The big stars of this year's show have been Rangers coach John Tortorella and my new favorite player -- Flyers goalie Ilya Bryzgalov. There were also cool moments involving the Flyers' Jaromir Jagr and Claude Giroux and the Rangers’ Brad Richards. The only guy who came away looking like a bit of a jerk was Flyers coach Peter Laviolette for his classless move of pushing and swearing at Stars' forward Steve Ott. Laviolette was in the wrong for trying to leave the ice through the Stars' pathway. Then he didn't own up to his actions, instead choosing to act like he didn't remember the incident. Weak.
Still, it made for great television. HBO and the NHL certainly will want to do it again next season. In fact, the show is so good that it's a shame that we only get to watch it four times a year instead of all season long. The final show, featuring the actual Winter Classic game, debuts Thursday at 10 p.m.
Most sensible statement
Most people believe Jim Harbaugh will be the NFL coach of the year for taking over a 49ers team that went 6-10 last season and turning them into a Super Bowl contender this season. Then again, there are some who think Packers coach Mike McCarthy should get some consideration even though the Packers are the defending champs. Fox NFL Sunday analyst Jimmy Johnson was having none of it Sunday. Johnson said it's much more difficult to turn a lousy team into a winner than to keep a good team motivated. He should know. He has done both.

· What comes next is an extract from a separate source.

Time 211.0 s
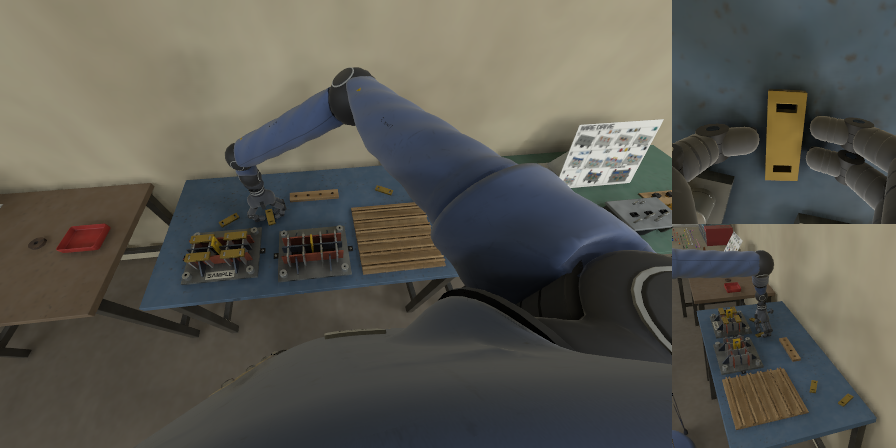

I'm not a big fan of Fox's Michael Strahan as a broadcaster, but he showed a great deal of class Sunday as the Vikings' Jared Allen came one sack short of breaking Strahan's season record of 22 1/2 set in 2002. No one would blame Strahan for wanting to keep the record, but when asked about it during Sunday's Vikings-Bears game, Strahan spoke glowingly of Allen and sounded as if he wouldn't have minded if Allen set a new record. For years, many broadcasters (CBS's Dan Marino quickly comes to mind) have shown grace when their records are broken and it's a very appealing trait. Nice to see Strahan join that club.
Best morning show
Readers often ask how I watch all the NFL morning shows when they air at the same time. I set my DVR to record as much as I can. I wear out a couple of remote controls a season with all my flipping back and forth. But mostly I watch one show until a commercial and then I flip to the next show. When that show becomes boring, I flip to another. Around and around I go.
But recently, I've noticed that while I'm quick to flip away from Fox NFL Sunday or ESPN's Sunday NFL Countdown, I almost never turn away from CBS's NFL Today. I even find myself constantly checking on commercial breaks to make sure I don't miss any of the CBS pregame show.

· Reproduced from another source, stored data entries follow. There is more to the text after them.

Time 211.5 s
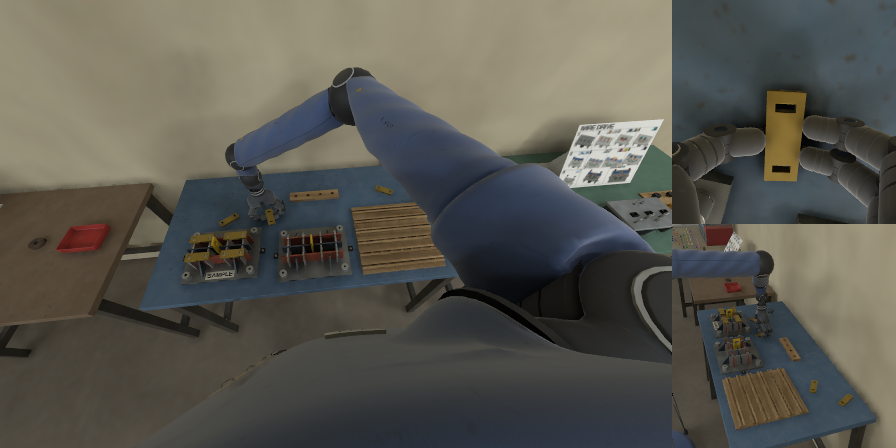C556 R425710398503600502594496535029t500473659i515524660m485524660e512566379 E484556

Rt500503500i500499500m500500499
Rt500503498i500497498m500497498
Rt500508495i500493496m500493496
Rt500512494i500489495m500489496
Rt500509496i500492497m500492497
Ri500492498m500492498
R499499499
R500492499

The NFL Today has finally found its stride with this winning formula: have outstanding host (James Brown) introduce a topic and let the four analysts (Shannon Sharpe, Dan Marino, Bill Cowher and Boomer Esiason) go at it. Everyone gets a chance to talk. They don't talk over one another. There is no horsing around or needless yelling. It's all just good solid football talk. The best part is all four analysts speak with authority, intelligence and credibility.
It has been a stunningly good season for the CBS show and quite the turnaround from just a year or two ago.
Three things that popped into my head
1. There are reports that Jon Gruden will leave the broadcast booth at ESPN to take over the Rams, but I'm not convinced. Based on nothing but my gut instinct, I think that at the start of next season, Gruden still will be with ESPN.
2. Taking into account Steven Stamkos' age and talent, I don't think I would trade him straight up for any other skater in the NHL.
3. After watching last Wednesday's USF-UConn game, I can't tell if USF is better than expected or UConn is worse than expected.